In other words, living in Israel is like serious immersion therapy for me. And while I still cringe when my son discovers a dead caterpillar lying on the ground near our house, or my daughter touches a moldy shesek, I’ve learned how to kind of sort of relax.
(Although, let’s be real: I still carry hand sanitizer with me at all times.)
“Yiheh Beseder, it will be OK” is the mantra that most parents in Israel murmur when their kids take off for parts unknown. Easy for them to say. They grew up here.
The thing is, back in LA I wasn’t the lone mothership hovering over her child. There were others, like me — other middle class mamas raised in the generation of Adam Walsh where Very Bad Things could happen. And while the rational part of us knew that these Very Bad Things rarely do happen, just the threat of them is enough to ingrain in us the understanding that the world is a scary place.

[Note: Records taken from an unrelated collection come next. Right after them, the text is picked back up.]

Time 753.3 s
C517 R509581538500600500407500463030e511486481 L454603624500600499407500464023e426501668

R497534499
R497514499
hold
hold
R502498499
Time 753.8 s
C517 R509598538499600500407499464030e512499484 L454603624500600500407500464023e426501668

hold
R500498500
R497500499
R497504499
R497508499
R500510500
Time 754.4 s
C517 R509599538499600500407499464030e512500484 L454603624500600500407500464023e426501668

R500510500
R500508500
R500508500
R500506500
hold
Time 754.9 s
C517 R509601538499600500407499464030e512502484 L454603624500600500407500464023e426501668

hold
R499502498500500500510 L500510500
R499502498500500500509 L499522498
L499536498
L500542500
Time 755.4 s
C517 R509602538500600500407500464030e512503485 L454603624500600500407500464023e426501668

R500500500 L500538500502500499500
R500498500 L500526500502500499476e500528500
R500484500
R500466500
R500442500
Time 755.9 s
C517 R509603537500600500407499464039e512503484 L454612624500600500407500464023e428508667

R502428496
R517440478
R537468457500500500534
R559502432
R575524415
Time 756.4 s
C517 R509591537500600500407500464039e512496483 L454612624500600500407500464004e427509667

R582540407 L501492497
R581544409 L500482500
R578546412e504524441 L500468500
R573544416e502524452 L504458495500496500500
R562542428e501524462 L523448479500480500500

But in the States, most of us have it easy. We are not under constant threat of attack or annihilation. Even in LA, where police helicopters are more plentiful than stars in the smoggy night sky, things are pretty safe.
And as the world gets safer in the States with helmet laws and airbags and (in some places, curfews), as the crime rate actually decreases, our anxiety builds. Our need to create structure increases. Preschools have alarm codes. Everything is a choking hazard. If it’s not organic, it will kill you!

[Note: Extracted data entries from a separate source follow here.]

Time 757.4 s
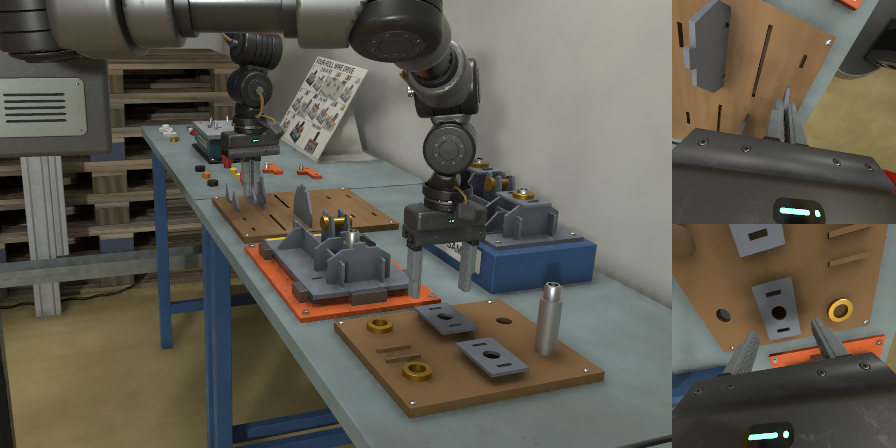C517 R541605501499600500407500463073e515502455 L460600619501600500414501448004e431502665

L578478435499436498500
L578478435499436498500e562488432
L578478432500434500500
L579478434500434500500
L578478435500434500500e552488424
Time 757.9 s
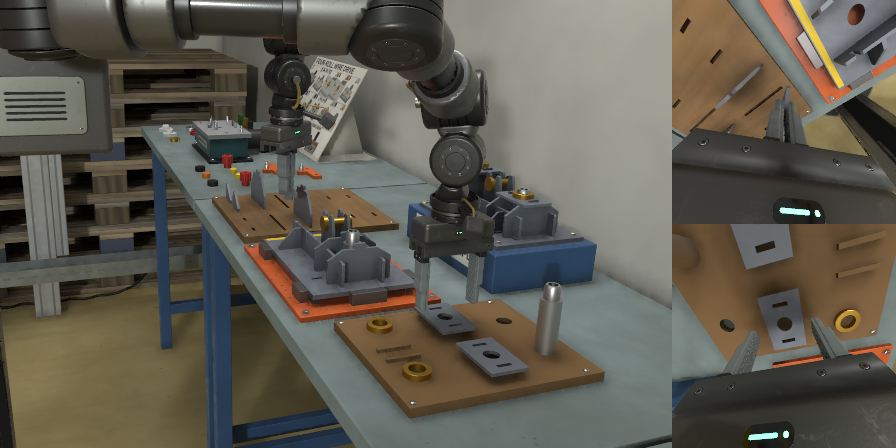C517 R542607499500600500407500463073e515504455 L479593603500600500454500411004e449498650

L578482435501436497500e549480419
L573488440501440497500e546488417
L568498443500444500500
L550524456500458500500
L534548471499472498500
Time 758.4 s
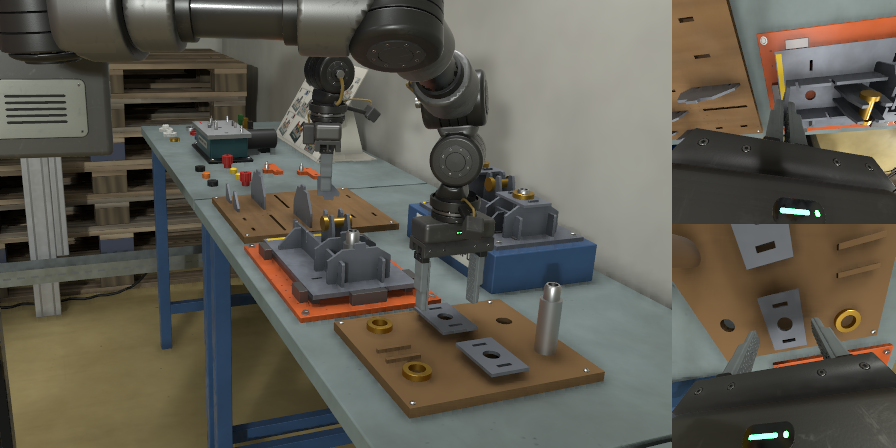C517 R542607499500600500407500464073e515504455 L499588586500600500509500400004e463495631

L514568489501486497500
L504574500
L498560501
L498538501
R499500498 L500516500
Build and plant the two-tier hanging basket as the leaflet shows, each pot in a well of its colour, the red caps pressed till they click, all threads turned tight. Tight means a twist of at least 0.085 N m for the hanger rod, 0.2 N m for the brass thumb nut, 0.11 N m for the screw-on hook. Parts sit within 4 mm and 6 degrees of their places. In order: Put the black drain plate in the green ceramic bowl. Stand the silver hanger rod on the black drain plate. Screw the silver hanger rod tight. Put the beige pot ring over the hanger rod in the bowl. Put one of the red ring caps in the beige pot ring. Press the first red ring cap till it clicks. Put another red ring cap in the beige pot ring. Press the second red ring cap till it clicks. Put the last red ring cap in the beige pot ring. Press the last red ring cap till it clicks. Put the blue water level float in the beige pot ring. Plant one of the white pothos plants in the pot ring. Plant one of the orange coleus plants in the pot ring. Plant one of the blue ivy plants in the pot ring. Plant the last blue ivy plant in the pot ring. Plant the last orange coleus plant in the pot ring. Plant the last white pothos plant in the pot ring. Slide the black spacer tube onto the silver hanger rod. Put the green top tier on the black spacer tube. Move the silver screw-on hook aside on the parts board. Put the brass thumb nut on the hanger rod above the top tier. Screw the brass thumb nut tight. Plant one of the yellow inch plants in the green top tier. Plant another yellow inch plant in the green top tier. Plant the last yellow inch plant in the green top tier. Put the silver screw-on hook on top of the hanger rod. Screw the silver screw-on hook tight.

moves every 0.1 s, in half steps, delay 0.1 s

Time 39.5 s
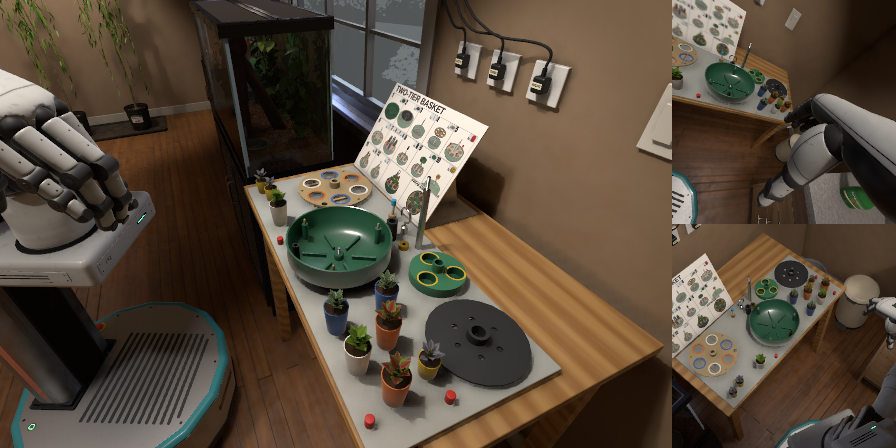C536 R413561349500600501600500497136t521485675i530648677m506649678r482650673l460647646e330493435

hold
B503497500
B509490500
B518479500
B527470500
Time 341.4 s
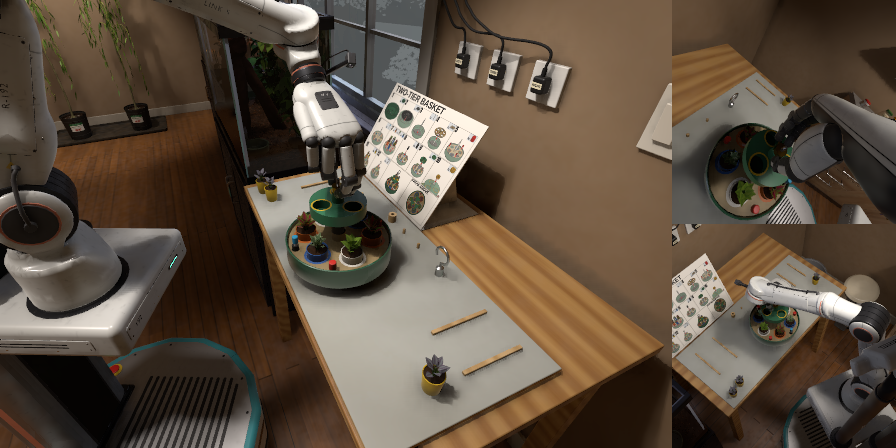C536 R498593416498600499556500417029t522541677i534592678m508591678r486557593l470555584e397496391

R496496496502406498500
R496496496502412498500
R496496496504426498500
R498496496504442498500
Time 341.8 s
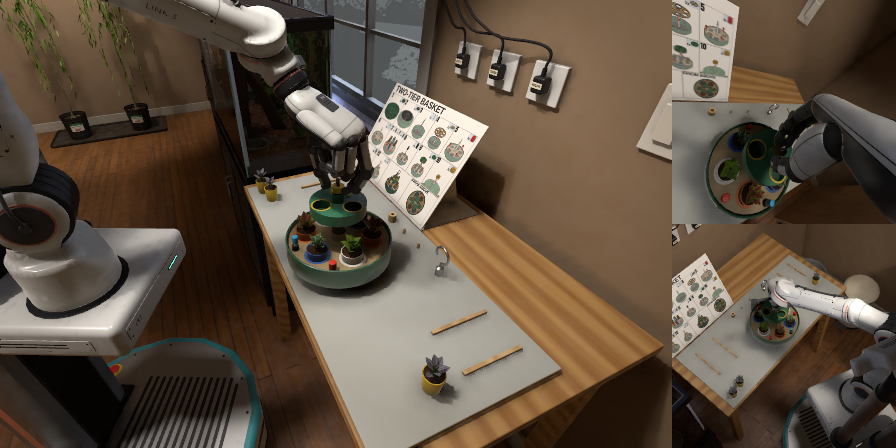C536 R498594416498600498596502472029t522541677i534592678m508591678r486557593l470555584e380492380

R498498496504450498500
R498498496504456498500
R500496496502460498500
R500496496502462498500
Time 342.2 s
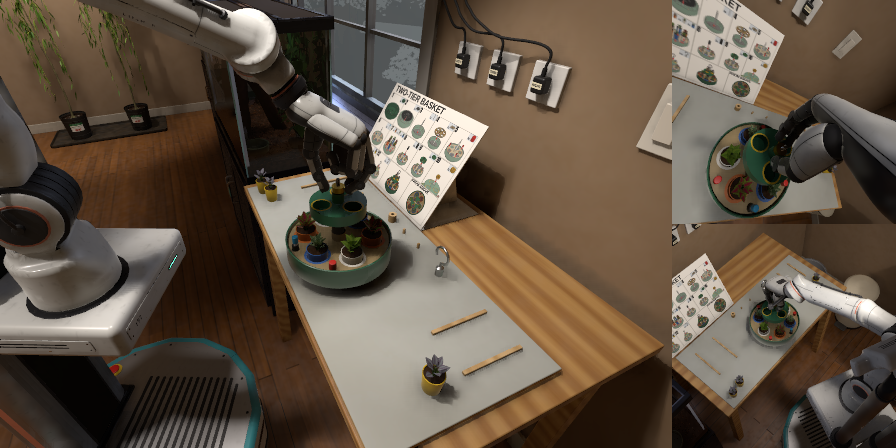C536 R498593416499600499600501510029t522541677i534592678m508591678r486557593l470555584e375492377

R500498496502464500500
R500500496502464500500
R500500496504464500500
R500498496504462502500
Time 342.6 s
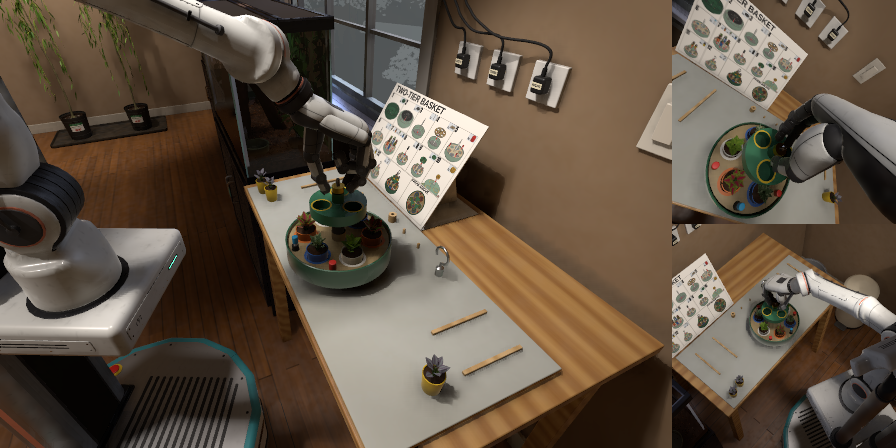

But things are different in Israel. This is a culture with real things to worry about; you know, like terrorist attacks or Ahmadinejad’s mood swings and itchy trigger fingers. Almost everyone here knows at least one other person killed in a bombing or a war. And maybe that’s why parents raise their kids to be more badass. Because they have to.
And at some point, I’ve had to let go. I’ve had to say “screw it;” my kids are Israeli even if I’m not. And if they’re going to survive here — to bravely embrace life in spite of my neuroses — then I need to let go.
So, I’m taking it one day at a time, making teeny tiny baby steps toward Israeli normalcy. My kids tumble down the slide by themselves. And when they fall — which they do — they learn the limits of their bodies and gravity. My kids go barefoot on the grass. And when they get stuck with a prickle — which happens — they learn to watch where they’re going. My kids negotiate their own space and their own autonomy. And when they disagree — which is often — they learn how to defend themselves.
And maybe one day I’ll have the courage to let my kids ride bicycles down the road, around the corner, and out of my sight. But believe you me, when (OK, if) that day comes, they’ll be wearing helmets. Just in case.